ConvergenceRI: Another story that I haven’t seen written about in The Phoenix is the fact that there appears to be a huge increase in violence against women on campus and reported rapes. Even President Obama recently spoke out about it….
EIL:
If the approach is, let’s talk about all the things we haven’t covered, well….

ConvergenceRI: No need to be defensive here. If the Phoenix doesn’t write about it, who will?
EIL:
I haven’t seen the numbers. I’d be interested to look into it. I try to keep a close eye on the campuses. My resources are incredibly limited in terms of time, in terms of budget. My door is always open to tips.

ConvergenceRI: You’ve created a consistent presence on Twitter, with a distinctive voice. Do you see a difference in your voice between what you tweet and what you write?
EIL:
Twitter and the media are so vastly different. Twitter is instantaneous, you can share links, talk to other people. In the Phoenix, depending on what article I’m writing, 500 to 1,500 words, if it’s a feature, it could be upward of 3,000 words.

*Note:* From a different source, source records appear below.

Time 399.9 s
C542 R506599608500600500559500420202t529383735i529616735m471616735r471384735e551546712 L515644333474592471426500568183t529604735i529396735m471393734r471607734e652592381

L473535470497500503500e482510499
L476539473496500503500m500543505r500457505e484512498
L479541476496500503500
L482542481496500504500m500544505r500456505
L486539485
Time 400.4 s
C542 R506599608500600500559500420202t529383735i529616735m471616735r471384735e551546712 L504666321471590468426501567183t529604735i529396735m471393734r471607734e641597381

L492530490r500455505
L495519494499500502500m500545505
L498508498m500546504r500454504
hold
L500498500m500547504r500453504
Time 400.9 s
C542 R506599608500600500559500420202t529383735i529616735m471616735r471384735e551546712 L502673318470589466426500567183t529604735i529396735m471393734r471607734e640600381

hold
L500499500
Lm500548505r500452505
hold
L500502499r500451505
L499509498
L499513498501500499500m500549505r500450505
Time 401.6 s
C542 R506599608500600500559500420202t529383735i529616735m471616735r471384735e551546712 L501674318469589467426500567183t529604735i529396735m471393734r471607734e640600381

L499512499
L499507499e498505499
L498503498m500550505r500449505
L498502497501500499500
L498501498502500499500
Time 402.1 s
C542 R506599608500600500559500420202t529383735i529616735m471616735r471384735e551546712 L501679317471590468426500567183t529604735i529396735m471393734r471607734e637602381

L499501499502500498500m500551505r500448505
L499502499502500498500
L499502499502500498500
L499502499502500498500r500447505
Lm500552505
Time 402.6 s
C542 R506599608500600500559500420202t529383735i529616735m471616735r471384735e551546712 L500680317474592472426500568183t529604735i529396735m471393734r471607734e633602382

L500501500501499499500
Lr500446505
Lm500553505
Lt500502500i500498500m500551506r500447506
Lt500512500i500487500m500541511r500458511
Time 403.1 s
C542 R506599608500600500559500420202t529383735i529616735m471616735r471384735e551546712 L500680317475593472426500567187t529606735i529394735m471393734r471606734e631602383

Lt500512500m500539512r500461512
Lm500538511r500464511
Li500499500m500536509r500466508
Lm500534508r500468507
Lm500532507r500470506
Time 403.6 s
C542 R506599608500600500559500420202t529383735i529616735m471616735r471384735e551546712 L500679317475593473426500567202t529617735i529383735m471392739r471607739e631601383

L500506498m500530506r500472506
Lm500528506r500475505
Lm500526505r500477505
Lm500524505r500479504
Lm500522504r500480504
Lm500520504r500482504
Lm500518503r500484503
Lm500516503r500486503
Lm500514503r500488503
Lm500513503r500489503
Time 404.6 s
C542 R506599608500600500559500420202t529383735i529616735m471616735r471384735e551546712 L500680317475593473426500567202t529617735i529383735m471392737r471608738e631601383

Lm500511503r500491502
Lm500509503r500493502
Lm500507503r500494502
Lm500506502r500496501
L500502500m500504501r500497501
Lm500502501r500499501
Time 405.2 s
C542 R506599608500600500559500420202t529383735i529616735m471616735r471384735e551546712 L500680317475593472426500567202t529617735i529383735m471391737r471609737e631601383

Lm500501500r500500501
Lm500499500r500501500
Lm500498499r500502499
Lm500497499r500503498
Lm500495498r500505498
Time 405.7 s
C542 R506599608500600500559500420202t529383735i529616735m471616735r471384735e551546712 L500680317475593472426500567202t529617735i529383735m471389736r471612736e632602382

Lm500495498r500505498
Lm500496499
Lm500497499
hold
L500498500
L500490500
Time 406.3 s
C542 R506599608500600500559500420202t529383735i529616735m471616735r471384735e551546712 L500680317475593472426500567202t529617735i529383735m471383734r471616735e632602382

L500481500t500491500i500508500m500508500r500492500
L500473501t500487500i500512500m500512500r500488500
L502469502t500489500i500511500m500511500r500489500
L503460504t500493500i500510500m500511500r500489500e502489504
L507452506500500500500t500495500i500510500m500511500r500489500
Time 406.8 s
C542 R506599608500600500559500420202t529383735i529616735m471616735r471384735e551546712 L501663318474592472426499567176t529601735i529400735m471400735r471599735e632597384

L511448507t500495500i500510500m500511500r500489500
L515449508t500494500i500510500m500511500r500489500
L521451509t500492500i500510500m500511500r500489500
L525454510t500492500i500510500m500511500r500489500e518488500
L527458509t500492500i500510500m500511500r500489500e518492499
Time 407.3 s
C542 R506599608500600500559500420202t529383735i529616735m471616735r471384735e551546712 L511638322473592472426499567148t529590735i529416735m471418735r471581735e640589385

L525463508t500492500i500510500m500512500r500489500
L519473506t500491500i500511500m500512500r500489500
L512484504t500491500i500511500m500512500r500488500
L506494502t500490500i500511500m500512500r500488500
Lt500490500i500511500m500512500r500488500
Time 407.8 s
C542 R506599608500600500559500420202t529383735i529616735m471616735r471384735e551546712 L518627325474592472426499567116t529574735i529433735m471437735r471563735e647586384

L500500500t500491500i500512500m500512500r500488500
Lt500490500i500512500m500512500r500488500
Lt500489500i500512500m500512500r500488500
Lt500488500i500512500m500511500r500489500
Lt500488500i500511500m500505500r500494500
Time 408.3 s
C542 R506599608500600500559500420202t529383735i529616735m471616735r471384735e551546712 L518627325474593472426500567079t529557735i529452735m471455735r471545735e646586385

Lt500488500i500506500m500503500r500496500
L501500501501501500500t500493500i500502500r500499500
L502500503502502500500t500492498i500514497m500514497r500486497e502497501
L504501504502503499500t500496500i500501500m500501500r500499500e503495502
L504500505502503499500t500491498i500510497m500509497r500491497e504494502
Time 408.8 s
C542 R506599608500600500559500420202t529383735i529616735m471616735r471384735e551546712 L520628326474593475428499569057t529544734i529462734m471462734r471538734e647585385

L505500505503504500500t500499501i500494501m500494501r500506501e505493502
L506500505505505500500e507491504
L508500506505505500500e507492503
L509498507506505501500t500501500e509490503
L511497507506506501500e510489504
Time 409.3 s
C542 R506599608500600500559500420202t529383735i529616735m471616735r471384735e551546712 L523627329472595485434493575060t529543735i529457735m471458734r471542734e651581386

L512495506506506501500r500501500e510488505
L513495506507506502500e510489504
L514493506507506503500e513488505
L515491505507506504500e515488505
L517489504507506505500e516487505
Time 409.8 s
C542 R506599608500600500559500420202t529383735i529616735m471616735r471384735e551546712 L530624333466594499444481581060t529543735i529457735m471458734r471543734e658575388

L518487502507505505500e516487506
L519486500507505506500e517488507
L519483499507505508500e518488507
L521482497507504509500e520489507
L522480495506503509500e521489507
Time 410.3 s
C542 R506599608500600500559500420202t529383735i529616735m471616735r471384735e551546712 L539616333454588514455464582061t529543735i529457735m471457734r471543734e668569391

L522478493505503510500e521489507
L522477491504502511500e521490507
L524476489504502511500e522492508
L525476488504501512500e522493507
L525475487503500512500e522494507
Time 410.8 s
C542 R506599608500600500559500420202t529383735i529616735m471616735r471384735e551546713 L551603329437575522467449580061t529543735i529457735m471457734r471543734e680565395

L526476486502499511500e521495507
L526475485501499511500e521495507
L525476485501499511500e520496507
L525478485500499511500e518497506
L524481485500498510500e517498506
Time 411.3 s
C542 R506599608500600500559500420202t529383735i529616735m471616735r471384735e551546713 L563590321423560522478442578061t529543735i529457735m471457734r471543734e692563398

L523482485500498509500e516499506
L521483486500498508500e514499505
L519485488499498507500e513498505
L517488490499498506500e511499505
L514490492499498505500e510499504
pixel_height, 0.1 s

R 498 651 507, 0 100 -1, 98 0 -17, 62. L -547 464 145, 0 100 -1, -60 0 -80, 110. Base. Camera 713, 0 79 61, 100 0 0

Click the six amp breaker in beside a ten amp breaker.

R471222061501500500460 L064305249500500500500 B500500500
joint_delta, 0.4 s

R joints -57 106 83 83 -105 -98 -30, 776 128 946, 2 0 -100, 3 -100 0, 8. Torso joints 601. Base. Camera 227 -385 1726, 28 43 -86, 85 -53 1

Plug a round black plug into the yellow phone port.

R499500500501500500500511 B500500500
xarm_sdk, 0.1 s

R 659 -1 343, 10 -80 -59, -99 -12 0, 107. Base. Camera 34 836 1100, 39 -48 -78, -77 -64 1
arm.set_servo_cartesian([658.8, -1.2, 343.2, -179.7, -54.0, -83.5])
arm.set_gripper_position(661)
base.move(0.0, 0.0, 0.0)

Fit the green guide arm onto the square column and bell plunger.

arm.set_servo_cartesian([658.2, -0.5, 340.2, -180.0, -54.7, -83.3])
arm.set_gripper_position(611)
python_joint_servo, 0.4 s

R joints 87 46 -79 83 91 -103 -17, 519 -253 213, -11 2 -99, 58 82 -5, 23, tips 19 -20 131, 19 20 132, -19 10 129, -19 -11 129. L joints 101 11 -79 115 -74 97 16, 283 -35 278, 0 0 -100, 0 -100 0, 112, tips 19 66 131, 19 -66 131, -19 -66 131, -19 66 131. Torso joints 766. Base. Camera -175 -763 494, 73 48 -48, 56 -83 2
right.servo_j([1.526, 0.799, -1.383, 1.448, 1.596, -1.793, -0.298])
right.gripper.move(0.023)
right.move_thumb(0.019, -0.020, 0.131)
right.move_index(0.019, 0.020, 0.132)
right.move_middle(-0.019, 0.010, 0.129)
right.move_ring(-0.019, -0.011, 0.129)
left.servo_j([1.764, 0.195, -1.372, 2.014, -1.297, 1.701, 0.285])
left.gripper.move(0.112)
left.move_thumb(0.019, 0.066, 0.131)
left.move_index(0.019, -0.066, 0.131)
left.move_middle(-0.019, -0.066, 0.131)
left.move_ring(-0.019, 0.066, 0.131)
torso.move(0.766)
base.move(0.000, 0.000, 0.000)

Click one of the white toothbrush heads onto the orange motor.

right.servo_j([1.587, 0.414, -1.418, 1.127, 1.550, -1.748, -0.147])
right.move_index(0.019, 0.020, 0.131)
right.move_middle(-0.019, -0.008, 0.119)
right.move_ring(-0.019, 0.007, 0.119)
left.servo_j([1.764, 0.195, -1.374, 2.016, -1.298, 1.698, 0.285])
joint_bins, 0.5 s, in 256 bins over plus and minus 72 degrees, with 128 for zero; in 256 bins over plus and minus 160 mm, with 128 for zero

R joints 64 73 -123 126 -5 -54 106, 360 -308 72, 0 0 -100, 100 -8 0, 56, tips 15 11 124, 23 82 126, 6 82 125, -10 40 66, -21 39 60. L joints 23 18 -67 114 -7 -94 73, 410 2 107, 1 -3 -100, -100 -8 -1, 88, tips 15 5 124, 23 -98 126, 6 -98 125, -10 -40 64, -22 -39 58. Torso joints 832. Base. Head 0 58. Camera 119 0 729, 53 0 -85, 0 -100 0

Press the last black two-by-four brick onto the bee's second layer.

As an example, I tweeted at Gordon Fox [Speaker of the R.I. House], why he didn’t understand a complicated form, as his lawyer said he didn’t, which led to his most recent ethics violation.

That may be something I will look into for a longer piece, but I tweet that off and go about my day.

Is there a difference in my persona? Not a conscious one. It just happens. Twitter is a kind of thing I’m at all day long. I can fire something off quickly. It has been a way for me to sharpen my voice, certainly. I’ve gotten pretty inventive on Twitter. I think my writing in the paper is catching up, and that’s been fun.

I’m only 28; I haven’t been a full-time reporter before, this is my first regular salaried job for a publication, so there’s certainly going to be some learning going on.

For me, I’d be lying if I said that I figured out the right balance in social media and reporting and my life, hanging out with my girl friend, going to the gym, and sleeping. I’m figuring all that out. It’s not easy.

ConvergenceRI: Is a career in journalism conducive to long-term relationships and a long, happy and healthy life?
EIL:
I think it’s really premature for me to comment on that. Am I a healthier person for taking this job? Absolutely not; I’ll leave it at that.

ConvergenceRI: What’s the most fun you’ve had in this job?
EIL:
That’s the amazing part of this job, something I’m incredibly grateful for, is how much fun it is. There is very little work I do for this job that I don’t want to be doing. Whatever happens after this job, I’m sure I won’t ever be able to match that again.

Covering anti-Westboro Baptist Church protests at five different locations in Rhode Island; attending a foam party at the Dunkin Donuts Center, that Providence Public Safety had put a warning out about; interviewing mayoral and gubernatorial candidates in an election year of great importance to the state, to putting together an article about Valentines Day, saying what I really felt about it, that it is a “monstrous orgy of commodified emotion” [in his journalistic box of chocolates]. I could go on and on.

It’s all fun, maybe that’s a lame response, this job is so much fun, that’s why I do it. But I care deeply, deeply about Rhode Island.